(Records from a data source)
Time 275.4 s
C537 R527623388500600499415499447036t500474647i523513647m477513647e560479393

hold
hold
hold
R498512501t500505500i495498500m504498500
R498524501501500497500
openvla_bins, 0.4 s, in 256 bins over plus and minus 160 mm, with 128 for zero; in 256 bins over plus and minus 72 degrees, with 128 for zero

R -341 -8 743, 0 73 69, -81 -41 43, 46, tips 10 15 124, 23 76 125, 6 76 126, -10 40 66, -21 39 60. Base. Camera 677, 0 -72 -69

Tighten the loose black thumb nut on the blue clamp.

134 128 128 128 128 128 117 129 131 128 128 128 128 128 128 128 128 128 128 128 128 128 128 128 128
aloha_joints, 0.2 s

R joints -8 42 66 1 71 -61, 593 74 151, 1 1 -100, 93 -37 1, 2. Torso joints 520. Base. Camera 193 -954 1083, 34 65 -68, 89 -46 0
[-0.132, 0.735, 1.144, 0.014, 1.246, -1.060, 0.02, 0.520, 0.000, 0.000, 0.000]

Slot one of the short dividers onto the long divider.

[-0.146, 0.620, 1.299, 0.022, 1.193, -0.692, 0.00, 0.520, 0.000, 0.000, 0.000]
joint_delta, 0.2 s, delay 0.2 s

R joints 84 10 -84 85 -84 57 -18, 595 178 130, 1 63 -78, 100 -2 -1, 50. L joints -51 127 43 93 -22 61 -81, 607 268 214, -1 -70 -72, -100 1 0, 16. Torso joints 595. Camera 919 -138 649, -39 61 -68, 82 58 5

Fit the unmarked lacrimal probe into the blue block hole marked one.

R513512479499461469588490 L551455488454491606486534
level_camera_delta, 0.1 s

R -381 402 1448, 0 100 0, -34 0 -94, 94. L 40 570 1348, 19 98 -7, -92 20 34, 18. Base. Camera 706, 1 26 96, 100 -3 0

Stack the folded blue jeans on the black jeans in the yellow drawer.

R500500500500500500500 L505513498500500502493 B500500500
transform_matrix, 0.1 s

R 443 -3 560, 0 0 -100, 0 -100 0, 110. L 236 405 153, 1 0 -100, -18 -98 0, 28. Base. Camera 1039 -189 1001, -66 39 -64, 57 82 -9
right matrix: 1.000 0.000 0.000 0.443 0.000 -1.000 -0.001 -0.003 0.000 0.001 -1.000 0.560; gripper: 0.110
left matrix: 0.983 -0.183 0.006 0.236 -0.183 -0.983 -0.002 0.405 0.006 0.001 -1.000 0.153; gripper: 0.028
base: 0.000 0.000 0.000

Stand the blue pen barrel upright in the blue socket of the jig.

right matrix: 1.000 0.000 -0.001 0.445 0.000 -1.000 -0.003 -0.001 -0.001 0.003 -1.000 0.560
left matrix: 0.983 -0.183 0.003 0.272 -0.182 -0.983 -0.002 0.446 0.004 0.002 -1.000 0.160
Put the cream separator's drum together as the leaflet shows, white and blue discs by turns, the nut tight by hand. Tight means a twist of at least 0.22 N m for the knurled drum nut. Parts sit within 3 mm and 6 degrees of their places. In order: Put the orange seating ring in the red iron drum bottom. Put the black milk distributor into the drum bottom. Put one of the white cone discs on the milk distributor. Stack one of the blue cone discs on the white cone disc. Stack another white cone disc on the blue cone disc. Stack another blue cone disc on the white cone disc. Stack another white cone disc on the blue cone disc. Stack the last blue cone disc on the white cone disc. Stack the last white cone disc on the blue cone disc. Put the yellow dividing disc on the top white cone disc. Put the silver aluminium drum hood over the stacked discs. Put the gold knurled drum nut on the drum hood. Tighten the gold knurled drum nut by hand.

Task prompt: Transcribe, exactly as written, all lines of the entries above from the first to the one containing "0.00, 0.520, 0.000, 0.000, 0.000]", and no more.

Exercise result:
Time 275.4 s
C537 R527623388500600499415499447036t500474647i523513647m477513647e560479393

hold
hold
hold
R498512501t500505500i495498500m504498500
R498524501501500497500
openvla_bins, 0.4 s, in 256 bins over plus and minus 160 mm, with 128 for zero; in 256 bins over plus and minus 72 degrees, with 128 for zero

R -341 -8 743, 0 73 69, -81 -41 43, 46, tips 10 15 124, 23 76 125, 6 76 126, -10 40 66, -21 39 60. Base. Camera 677, 0 -72 -69

Tighten the loose black thumb nut on the blue clamp.

134 128 128 128 128 128 117 129 131 128 128 128 128 128 128 128 128 128 128 128 128 128 128 128 128
aloha_joints, 0.2 s

R joints -8 42 66 1 71 -61, 593 74 151, 1 1 -100, 93 -37 1, 2. Torso joints 520. Base. Camera 193 -954 1083, 34 65 -68, 89 -46 0
[-0.132, 0.735, 1.144, 0.014, 1.246, -1.060, 0.02, 0.520, 0.000, 0.000, 0.000]

Slot one of the short dividers onto the long divider.

[-0.146, 0.620, 1.299, 0.022, 1.193, -0.692, 0.00, 0.520, 0.000, 0.000, 0.000]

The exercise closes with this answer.